Millions of locusts have caused devastation after descending on Sardinia.

Several mayors in the region declared a state of natural disaster and called for immediate action.

In a situation reminiscent of a biblical plague, voracious locusts have stripped large areas of the island’s agricultural regions of crops, in what the World Bank has already been branded the most serious such invasion the world has faced in 70 years.

The epicentre is formed by the municipalities of Orani, Ottana and Bolotana in the Tirso valley, with insects having arrived from the Middle East and Africa, where 23 countries have experienced similar problems.

Farmers have limited options when it comes to mitigating the damage caused by the vast numbers of locusts, other than burning fields to destroy the pests.

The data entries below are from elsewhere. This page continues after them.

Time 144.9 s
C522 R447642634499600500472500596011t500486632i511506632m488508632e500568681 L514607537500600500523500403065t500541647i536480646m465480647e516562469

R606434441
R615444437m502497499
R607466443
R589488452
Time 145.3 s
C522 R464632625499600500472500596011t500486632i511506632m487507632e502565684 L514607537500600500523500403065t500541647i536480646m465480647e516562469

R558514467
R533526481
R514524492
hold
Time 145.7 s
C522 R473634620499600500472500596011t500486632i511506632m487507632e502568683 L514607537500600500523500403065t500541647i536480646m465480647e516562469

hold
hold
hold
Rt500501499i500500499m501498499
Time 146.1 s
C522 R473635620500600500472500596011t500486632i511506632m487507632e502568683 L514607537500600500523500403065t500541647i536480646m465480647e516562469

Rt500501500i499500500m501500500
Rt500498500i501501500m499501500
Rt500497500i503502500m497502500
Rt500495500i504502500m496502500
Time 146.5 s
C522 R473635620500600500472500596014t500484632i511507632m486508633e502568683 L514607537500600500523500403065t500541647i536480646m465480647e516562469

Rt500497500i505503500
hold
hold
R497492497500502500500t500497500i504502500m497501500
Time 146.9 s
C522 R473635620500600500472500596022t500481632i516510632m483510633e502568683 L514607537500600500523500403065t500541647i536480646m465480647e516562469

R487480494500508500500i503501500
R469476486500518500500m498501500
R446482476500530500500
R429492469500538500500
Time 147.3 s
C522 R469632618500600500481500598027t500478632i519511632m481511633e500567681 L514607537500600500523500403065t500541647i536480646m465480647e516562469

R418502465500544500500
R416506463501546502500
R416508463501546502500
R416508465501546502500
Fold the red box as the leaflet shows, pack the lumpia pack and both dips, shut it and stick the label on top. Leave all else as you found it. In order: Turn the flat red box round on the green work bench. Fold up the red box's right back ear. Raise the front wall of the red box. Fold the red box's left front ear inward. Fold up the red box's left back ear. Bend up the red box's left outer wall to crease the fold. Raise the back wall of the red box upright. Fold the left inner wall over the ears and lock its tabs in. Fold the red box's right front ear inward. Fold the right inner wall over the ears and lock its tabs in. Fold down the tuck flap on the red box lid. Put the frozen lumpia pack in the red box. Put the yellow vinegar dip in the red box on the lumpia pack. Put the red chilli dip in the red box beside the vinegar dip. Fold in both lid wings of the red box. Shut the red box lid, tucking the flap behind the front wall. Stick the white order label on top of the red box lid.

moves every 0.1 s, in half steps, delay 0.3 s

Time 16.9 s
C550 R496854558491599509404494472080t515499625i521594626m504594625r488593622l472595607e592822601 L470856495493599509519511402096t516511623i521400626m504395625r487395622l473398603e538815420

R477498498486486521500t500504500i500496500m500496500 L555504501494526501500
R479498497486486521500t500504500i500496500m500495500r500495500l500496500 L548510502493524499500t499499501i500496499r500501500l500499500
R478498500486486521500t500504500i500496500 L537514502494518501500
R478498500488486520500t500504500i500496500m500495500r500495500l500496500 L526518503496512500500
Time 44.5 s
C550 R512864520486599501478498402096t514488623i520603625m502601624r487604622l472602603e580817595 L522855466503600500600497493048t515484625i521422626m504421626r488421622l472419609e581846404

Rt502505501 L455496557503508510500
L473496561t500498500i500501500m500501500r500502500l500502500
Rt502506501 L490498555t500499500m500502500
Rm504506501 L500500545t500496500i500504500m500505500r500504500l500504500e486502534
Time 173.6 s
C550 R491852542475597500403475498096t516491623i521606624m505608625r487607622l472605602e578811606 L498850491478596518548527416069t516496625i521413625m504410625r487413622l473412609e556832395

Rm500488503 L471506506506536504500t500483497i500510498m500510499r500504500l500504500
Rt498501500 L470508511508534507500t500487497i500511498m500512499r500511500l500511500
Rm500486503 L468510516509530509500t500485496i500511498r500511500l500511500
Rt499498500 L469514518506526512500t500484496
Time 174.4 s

Franco Saba, Mayor of Ottana, said: “Current damages must be compensated and preventive action has taken place to prevent the phenomenon from happening again in the next few years.“

With the situation still unfolding, the cost of the damage is still unknown – but Mr Saba suggested it would run into millions of euros.

Speaking towards the end of last month, one farmer based in Bolotana in the centre of Sardinia said: “When the locusts arrived in mid-May, my cabbages were small, it wasn’t harvest time yet, they were all still in the field. Then the swarm came through, started to devour all the leaves, leaving only the stem.

“Instead of abandoning the crop to them, I preferred to pick it in advance and donate it to a charity for people in need.“

Ignazio Floris, an entomologist at the University of Sassari, said depopulation, climate trends and rising temperatures were all factors.

He explained: “In recent years we have seen bizarre and particularly dry weather conditions in Sardinia in spring and summer and this is certainly one of the predisposing factors that has favored this phenomenon.“

Mr Floris added: “This year the invaded areas have been mapped – a good prerequisite for intervention in due course for the next year.“

Ultimately, the prevalence of locusts may be linked to the pandemic.
Speaking in April, the United Nations’ Food and Agriculture Organization (FAO) said coronavirus-linked flight restrictions were hampering efforts to wipe out locust swarms on the verge of devastating crops in eastern Africa, which, partly as a result, have spread to Europe.

Cyril Ferrand, FAO’s head of resilience for Eastern Africa, said: “If we fail in the current control operations, because of lack of pesticides, then we could see four million more people struggle to feed their families.

He warned: “They are very active, very voracious, and very mobile.